Se trata del sector más dinámico y con mejores proyecciones de nuestra economía debe tener la capacidad de diferenciarse en los mercados globales, pues al igual que los productos y empresas, no solo existen en el mundo físico, sino también como percepciones, en la mente de las personas.

Hoy nadie podría poner en duda que un constructo simbólico, como es una marca, es un importante y muy útil elemento de diferenciación y comunicación eficaz, sobre todo para un jugador pequeño, pero que comienza a ser relevante en materia de exportaciones. En efecto, los envíos de Ñuble son inferiores a los de otras regiones, pero su tasa de crecimiento las supera a todas. De hecho, el primer trimestre fue muy positivo al totalizar US$305 millones en envíos silvoagropecuarios, lo que representa un incremento de 42,5% en comparación con enero-marzo de 2020, según estadísticas de Odepa, con información de la Dirección Nacional de Aduanas.

Sin embargo, ese potencial puede terminar desaprovechado si no se consideran otros aspectos sobre los cuales hay bastante investigación y conocimiento, aportado por las universidades y centros de investigación locales.

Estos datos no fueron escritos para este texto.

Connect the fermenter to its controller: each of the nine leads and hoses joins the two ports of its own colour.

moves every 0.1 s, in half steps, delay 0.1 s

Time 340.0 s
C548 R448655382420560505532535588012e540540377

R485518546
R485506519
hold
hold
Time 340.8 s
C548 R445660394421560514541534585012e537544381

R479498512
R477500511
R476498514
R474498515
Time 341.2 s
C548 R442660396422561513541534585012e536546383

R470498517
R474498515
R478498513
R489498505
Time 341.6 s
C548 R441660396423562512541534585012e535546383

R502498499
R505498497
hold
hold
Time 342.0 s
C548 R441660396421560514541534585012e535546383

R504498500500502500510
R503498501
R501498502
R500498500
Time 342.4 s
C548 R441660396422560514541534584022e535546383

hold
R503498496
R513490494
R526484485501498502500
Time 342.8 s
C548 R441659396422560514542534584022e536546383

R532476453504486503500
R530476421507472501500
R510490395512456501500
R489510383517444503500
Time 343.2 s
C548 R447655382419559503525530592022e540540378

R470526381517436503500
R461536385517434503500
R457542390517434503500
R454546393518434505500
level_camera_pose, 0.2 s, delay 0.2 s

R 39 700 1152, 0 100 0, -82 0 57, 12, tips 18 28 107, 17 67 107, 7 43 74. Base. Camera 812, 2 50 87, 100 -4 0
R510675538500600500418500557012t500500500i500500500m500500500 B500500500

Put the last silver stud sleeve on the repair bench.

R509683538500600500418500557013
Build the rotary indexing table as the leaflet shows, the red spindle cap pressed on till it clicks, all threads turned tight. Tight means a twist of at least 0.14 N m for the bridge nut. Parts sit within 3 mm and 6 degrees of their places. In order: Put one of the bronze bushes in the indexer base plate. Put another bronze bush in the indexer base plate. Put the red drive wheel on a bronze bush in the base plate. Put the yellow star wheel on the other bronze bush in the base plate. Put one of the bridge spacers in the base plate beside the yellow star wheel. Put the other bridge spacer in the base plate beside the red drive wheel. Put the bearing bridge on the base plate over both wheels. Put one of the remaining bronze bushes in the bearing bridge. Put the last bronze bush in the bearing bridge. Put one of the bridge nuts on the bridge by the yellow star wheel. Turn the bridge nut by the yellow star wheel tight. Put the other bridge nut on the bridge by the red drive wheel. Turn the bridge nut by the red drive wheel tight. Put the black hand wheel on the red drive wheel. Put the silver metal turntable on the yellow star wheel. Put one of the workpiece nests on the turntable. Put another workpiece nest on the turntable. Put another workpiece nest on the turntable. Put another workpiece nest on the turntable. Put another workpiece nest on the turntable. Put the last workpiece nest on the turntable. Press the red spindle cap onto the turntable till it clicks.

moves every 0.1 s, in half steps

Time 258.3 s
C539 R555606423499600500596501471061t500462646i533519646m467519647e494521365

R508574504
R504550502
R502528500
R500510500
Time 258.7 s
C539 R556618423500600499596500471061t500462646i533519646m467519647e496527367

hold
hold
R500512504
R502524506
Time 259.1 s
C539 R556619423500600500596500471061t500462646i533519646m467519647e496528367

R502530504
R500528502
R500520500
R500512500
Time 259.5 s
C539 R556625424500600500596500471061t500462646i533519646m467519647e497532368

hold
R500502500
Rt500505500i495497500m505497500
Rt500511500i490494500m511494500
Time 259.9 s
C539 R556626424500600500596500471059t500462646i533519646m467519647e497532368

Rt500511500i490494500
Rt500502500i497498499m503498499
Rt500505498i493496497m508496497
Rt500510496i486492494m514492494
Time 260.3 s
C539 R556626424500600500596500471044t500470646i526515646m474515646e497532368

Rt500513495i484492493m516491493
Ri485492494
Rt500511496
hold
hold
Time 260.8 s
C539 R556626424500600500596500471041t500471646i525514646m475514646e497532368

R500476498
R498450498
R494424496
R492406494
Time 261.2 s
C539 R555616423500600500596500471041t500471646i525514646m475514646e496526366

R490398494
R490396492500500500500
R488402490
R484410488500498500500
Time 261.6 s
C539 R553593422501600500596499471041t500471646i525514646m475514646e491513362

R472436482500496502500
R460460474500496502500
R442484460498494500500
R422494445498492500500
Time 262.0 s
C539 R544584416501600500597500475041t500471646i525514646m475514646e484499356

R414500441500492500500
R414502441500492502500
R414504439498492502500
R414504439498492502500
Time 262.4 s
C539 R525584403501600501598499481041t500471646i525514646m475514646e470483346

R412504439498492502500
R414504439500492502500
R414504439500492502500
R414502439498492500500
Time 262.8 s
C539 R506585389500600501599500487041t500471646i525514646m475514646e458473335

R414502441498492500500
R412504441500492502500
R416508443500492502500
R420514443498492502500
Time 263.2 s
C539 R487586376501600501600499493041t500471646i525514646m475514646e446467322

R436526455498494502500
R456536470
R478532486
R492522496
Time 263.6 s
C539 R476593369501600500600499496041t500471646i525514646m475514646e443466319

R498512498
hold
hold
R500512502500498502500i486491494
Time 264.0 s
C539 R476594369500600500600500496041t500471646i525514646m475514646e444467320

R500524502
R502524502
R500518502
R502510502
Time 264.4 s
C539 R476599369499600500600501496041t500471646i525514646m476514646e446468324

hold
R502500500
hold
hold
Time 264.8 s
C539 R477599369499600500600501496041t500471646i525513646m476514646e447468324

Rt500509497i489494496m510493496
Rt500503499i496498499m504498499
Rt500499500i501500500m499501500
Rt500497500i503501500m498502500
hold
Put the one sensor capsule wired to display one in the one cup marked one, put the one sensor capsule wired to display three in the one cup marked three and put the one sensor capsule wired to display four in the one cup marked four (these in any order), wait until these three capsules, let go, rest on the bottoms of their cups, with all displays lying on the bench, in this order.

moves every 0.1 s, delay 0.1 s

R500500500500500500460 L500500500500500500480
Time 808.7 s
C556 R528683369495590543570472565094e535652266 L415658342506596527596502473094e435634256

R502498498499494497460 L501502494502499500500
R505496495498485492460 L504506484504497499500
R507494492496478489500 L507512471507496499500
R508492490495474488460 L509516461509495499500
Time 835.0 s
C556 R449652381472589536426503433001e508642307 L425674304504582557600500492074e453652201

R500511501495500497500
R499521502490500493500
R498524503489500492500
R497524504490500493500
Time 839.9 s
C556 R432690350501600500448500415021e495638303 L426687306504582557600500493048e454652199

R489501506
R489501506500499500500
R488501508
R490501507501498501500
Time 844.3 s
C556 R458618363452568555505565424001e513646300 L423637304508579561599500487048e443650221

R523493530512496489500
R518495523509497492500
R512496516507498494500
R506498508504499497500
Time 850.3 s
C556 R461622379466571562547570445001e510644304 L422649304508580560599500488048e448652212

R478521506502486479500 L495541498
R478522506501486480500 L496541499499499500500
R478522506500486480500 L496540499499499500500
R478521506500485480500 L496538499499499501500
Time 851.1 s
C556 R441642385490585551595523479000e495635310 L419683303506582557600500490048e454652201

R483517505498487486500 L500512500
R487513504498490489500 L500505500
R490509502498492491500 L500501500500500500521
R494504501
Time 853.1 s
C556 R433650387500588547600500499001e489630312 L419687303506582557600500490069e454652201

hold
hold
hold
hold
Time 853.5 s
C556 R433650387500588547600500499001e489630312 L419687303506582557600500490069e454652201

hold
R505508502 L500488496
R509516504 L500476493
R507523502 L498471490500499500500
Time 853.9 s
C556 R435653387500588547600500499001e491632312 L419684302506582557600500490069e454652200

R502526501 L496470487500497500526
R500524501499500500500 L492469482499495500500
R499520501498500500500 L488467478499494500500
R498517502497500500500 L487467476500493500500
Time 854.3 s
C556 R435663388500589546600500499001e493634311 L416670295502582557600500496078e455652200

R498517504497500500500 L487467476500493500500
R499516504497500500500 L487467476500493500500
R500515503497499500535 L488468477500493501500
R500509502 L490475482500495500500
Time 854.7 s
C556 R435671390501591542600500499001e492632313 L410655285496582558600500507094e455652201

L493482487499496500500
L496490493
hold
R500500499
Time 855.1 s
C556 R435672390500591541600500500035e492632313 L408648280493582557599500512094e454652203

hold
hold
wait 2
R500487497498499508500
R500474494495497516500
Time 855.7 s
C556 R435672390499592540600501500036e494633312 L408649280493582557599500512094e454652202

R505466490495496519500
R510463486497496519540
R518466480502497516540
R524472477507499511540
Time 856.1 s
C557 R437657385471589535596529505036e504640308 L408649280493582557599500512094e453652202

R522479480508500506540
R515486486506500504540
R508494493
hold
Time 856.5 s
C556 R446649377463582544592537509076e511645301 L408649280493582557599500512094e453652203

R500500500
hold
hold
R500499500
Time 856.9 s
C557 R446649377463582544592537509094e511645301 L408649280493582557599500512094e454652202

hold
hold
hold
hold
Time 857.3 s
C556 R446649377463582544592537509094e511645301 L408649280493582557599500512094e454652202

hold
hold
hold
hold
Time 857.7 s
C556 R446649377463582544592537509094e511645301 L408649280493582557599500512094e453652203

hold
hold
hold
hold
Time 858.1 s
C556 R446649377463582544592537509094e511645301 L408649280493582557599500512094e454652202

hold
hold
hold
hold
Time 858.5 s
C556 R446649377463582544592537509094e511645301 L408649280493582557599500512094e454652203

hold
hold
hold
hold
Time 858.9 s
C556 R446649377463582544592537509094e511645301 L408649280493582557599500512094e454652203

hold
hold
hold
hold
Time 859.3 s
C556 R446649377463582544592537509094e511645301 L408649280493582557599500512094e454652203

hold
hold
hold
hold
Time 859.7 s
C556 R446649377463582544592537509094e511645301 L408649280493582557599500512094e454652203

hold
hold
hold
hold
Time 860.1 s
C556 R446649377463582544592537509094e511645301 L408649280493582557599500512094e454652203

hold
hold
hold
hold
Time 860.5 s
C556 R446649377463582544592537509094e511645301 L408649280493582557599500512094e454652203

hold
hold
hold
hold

Y es que tan necesario como construir una marca, el sector frutícola requiere enfrentar otros desafíos igual de urgentes, como son ampliar la superficie de riego, el uso eficiente del agua, la vinculación con las comunidades, el cuidado del medio ambiente, la superación de brechas tecnológicas entre las pymes, la adaptación al cambio climático y la introducción de nuevas variedades.

A lo anterior hay que añadir la necesidad de diversificar los mercados de destino, pues ejemplos sobran en la última década de la alta exposición de los productores de arándanos -el cultivo estrella de la provincia- frente a la volatilidad de los precios en el mercado norteamericano. Lo mismo se observa también con los cerezos y el mercado chino, y los avellanos europeos y el mercado italiano.

Hay un trabajo pendiente en cuanto a abrir nuevos mercados, labor en la que una oficina de relaciones exteriores, propuesta que era estudiada por el Gobierno Regional antes de la pandemia, puede ser de gran utilidad.

También se requiere seguir avanzando en investigación, innovación e introducción de tecnología, de manera de elevar la competitividad del rubro en un escenario internacional cada vez más complejo, con nuevas especies y variedades, con sistemas de riego eficientes y con mecanismos de aseguramiento de la inocuidad y de protección frente a plagas y enfermedades.

Finalmente, para que todo cuaje se necesitan cooperación público-privada y trabajo asociativo no solo para fortalecer a un sector de nuestra economía, sino para que su desarrollo y efectos económicos sean percibidos por toda la población.